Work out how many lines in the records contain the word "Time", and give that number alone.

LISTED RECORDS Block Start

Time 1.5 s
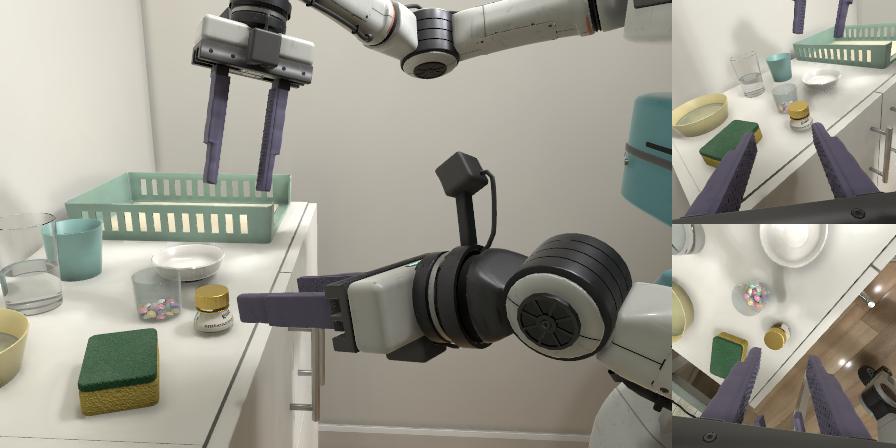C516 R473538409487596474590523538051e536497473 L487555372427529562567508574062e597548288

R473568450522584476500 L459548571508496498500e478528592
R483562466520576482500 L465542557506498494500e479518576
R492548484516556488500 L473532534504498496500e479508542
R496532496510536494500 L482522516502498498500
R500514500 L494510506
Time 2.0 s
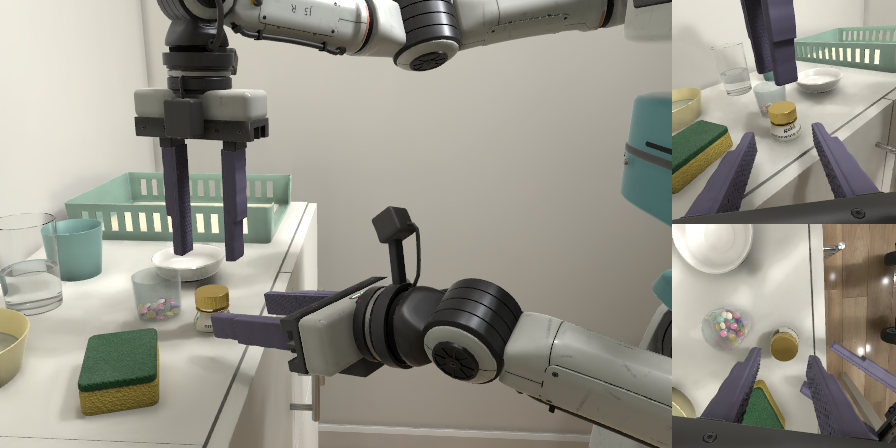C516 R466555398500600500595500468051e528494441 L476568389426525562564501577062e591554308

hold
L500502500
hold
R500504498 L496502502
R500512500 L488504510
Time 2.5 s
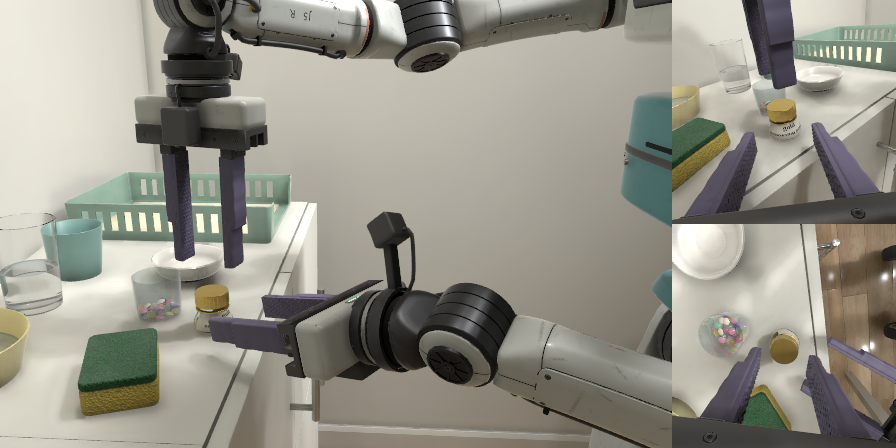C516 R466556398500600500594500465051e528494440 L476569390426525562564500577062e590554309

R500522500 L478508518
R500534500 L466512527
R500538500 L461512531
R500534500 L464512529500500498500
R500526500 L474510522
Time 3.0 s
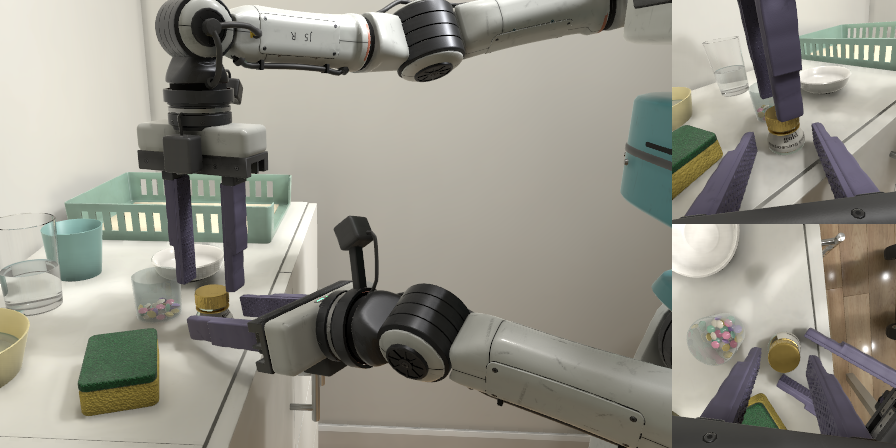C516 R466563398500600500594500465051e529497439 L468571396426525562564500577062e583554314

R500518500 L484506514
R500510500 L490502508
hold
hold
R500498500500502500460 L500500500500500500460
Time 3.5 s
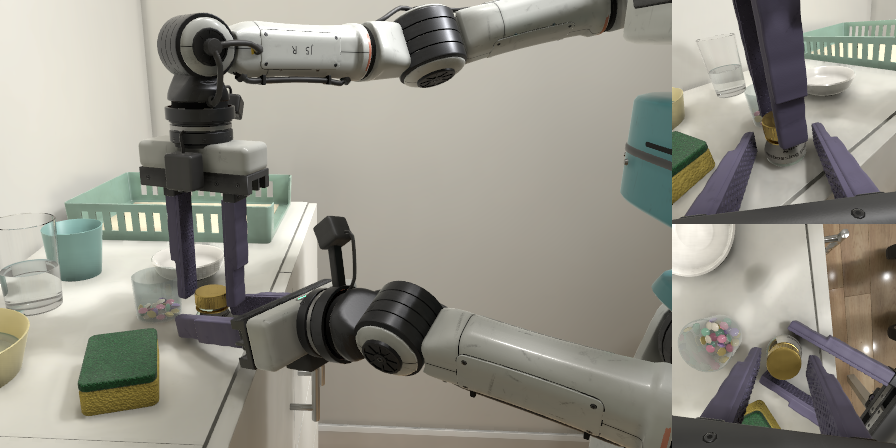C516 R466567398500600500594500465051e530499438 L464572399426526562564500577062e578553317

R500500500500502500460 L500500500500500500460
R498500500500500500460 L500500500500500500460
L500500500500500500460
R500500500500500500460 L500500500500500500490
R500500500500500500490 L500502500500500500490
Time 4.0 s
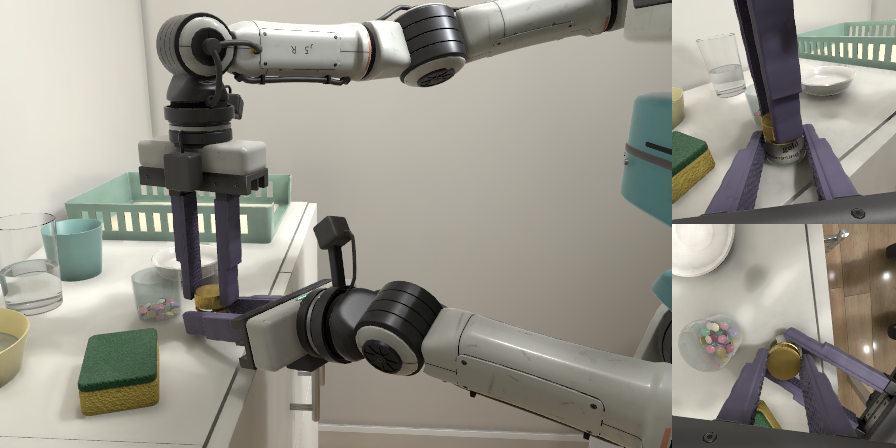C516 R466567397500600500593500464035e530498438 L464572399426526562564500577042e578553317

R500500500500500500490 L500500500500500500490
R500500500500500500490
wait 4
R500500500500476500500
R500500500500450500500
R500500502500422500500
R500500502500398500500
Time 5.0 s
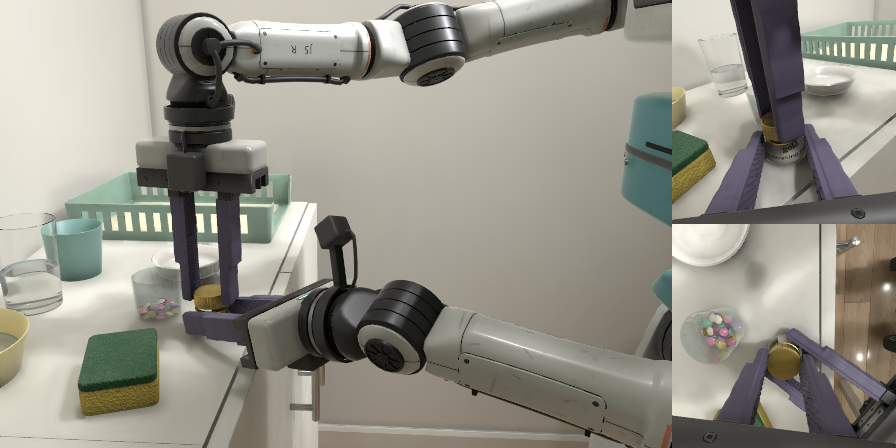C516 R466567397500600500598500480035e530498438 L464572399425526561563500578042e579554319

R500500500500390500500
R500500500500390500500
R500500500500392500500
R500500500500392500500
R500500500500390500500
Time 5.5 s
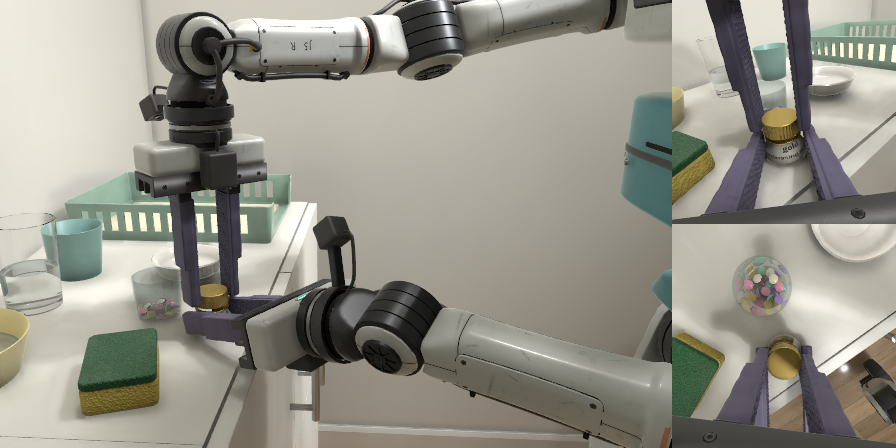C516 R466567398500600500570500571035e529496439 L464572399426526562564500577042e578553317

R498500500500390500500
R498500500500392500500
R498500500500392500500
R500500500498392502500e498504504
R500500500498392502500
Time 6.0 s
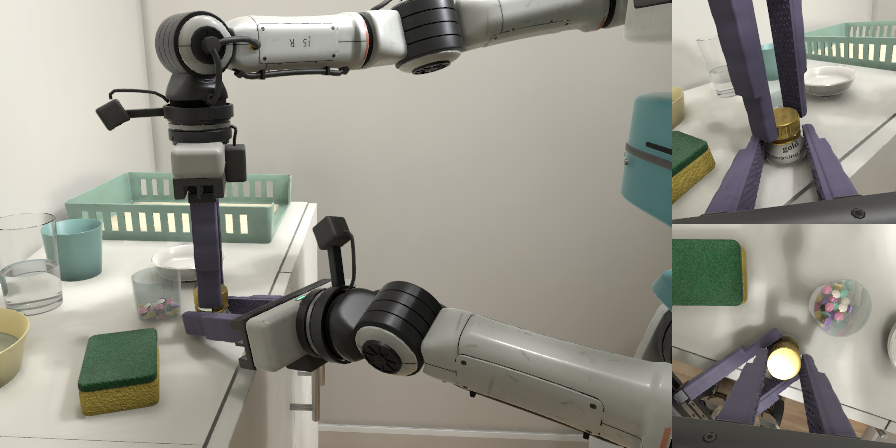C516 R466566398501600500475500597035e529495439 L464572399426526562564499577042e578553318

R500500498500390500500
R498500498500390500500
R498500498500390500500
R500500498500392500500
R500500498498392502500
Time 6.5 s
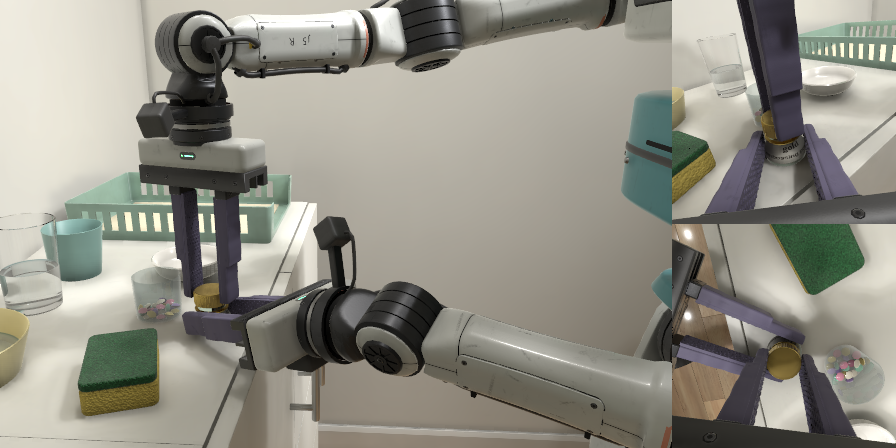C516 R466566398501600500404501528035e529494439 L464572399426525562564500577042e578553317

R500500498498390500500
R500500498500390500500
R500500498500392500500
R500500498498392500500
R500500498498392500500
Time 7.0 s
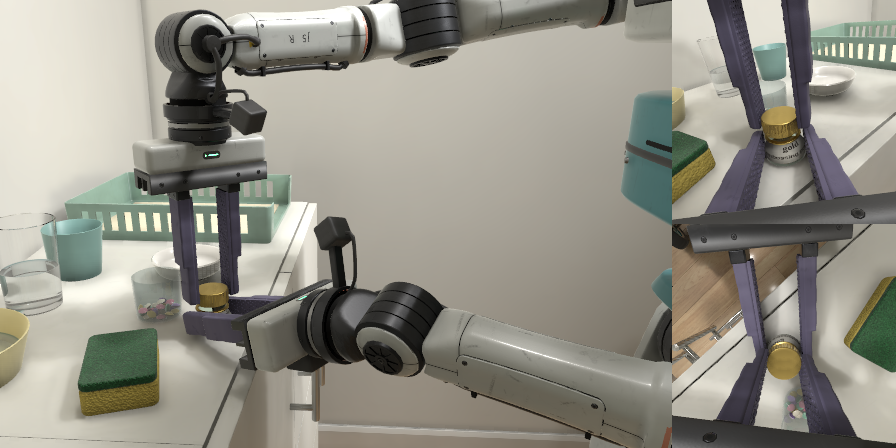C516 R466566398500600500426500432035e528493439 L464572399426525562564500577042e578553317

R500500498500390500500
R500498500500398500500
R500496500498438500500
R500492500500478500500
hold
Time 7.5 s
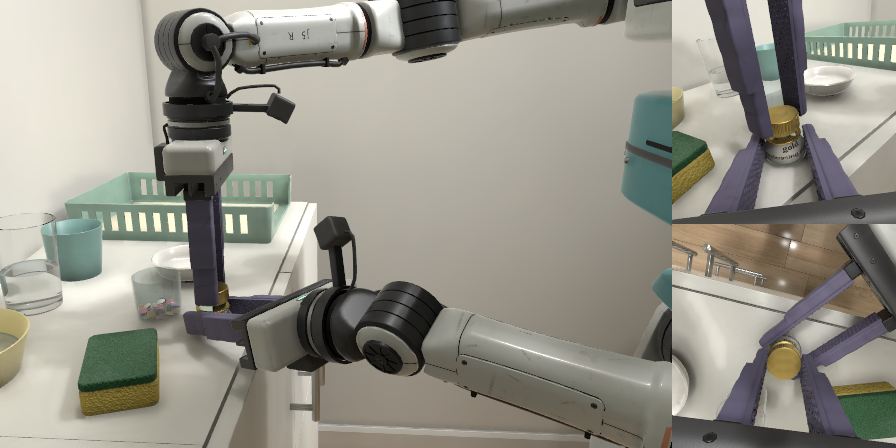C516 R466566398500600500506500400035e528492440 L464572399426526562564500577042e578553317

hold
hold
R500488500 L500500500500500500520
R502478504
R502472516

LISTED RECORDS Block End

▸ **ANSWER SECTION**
12